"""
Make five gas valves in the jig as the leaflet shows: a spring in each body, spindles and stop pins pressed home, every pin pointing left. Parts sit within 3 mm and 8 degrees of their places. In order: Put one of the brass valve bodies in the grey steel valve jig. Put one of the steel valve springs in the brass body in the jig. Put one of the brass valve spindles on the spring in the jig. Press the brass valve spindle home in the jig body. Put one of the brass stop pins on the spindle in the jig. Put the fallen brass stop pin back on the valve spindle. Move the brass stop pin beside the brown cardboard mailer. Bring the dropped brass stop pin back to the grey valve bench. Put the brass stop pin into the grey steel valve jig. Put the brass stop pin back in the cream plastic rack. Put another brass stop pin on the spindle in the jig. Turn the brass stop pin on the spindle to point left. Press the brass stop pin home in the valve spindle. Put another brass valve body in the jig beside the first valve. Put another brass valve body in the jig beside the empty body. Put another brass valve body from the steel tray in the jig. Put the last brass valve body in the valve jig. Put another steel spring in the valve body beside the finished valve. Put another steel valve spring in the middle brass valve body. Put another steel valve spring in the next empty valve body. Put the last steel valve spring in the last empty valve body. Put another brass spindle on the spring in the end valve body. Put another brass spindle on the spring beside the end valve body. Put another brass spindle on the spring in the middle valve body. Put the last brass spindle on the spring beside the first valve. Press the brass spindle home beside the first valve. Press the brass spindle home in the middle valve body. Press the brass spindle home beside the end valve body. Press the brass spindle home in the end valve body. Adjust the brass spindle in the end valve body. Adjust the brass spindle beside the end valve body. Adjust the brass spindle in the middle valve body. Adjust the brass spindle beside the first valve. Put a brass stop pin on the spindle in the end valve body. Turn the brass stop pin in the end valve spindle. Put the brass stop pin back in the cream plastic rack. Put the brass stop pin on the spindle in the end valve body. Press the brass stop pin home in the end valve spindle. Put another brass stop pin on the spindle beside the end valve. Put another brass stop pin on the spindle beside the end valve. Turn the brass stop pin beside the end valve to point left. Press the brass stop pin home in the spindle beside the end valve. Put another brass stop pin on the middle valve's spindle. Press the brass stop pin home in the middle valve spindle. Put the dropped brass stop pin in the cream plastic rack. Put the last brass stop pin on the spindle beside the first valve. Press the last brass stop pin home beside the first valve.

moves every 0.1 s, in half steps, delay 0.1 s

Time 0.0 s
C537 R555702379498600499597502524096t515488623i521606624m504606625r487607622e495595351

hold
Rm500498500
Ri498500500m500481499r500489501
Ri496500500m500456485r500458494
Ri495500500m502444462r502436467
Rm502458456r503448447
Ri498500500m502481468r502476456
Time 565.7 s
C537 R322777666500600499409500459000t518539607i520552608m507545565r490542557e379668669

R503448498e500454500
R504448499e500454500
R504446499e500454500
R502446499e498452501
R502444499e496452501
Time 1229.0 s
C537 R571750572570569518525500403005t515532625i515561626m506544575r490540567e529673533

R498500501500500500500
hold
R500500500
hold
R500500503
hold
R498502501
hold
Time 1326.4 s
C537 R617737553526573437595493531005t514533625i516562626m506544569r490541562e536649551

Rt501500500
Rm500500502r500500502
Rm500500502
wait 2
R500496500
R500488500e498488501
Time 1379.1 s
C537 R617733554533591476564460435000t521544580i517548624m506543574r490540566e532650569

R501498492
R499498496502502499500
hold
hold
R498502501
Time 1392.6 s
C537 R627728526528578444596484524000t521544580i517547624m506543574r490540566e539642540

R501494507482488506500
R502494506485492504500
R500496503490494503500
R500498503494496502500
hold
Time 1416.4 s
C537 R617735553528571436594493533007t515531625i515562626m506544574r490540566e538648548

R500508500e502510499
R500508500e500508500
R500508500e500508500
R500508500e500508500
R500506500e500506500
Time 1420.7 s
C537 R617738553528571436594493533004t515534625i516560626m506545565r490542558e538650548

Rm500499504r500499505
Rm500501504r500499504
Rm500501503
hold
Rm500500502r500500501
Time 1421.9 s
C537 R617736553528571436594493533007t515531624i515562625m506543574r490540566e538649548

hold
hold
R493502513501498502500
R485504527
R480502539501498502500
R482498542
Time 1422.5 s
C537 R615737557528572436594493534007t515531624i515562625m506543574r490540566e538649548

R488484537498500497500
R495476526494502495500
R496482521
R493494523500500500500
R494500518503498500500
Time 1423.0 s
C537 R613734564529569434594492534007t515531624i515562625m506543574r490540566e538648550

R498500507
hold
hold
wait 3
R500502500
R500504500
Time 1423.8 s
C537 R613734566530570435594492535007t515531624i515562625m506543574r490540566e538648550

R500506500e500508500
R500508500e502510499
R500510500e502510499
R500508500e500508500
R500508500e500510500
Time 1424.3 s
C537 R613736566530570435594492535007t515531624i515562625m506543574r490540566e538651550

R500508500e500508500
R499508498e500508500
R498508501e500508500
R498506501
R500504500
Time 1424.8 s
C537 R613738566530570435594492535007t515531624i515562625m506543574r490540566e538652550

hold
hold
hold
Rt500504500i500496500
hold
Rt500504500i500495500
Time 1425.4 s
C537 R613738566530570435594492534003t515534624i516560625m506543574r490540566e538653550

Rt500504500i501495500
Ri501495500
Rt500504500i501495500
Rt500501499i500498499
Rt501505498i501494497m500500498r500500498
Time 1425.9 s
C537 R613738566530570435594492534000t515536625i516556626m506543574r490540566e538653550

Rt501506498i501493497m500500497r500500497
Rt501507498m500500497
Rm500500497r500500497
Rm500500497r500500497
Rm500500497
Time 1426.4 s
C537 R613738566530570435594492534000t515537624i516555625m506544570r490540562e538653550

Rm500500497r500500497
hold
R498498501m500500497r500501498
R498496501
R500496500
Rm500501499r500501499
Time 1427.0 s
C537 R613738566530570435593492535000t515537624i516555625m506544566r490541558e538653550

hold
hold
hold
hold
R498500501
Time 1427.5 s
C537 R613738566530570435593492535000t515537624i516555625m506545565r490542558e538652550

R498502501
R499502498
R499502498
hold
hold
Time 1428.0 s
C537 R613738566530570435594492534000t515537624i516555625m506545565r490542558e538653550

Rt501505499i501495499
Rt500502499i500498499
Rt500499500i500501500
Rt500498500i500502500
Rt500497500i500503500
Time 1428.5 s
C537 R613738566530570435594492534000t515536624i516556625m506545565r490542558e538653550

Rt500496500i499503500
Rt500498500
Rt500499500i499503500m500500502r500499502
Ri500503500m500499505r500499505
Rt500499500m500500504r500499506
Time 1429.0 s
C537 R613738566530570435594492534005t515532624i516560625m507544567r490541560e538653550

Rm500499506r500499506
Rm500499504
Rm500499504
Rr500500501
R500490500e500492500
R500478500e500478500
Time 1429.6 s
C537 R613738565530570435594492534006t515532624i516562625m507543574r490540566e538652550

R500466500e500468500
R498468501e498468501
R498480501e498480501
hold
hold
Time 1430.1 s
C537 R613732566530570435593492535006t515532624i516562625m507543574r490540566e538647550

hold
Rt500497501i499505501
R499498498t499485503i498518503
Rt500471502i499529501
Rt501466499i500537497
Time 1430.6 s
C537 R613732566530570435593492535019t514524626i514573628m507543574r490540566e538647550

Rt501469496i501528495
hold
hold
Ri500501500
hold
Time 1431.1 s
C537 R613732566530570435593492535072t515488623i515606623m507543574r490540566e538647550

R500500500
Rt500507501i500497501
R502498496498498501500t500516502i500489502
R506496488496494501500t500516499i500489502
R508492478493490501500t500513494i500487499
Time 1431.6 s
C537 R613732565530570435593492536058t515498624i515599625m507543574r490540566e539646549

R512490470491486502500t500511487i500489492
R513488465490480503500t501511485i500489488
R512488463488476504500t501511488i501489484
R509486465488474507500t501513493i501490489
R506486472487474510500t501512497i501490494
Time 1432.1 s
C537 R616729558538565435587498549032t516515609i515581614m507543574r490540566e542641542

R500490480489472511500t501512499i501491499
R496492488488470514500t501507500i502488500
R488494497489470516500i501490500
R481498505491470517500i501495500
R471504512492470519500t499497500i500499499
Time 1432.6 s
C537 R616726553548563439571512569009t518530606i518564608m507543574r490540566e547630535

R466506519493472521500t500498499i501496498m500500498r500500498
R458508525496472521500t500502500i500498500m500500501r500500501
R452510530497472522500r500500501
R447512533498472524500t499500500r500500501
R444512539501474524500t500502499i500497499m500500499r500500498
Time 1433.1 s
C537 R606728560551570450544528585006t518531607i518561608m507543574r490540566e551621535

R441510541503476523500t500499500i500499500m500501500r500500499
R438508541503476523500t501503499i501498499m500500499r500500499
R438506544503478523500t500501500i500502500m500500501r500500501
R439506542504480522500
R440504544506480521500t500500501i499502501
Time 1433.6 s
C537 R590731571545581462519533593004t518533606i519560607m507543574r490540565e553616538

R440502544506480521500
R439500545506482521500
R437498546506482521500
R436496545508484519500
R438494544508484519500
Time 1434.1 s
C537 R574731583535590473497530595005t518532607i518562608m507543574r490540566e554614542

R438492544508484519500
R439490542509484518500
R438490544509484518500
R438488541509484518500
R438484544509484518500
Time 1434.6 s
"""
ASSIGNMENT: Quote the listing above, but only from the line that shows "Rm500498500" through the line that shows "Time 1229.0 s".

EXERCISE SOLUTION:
Rm500498500
Ri498500500m500481499r500489501
Ri496500500m500456485r500458494
Ri495500500m502444462r502436467
Rm502458456r503448447
Ri498500500m502481468r502476456
Time 565.7 s
C537 R322777666500600499409500459000t518539607i520552608m507545565r490542557e379668669

R503448498e500454500
R504448499e500454500
R504446499e500454500
R502446499e498452501
R502444499e496452501
Time 1229.0 s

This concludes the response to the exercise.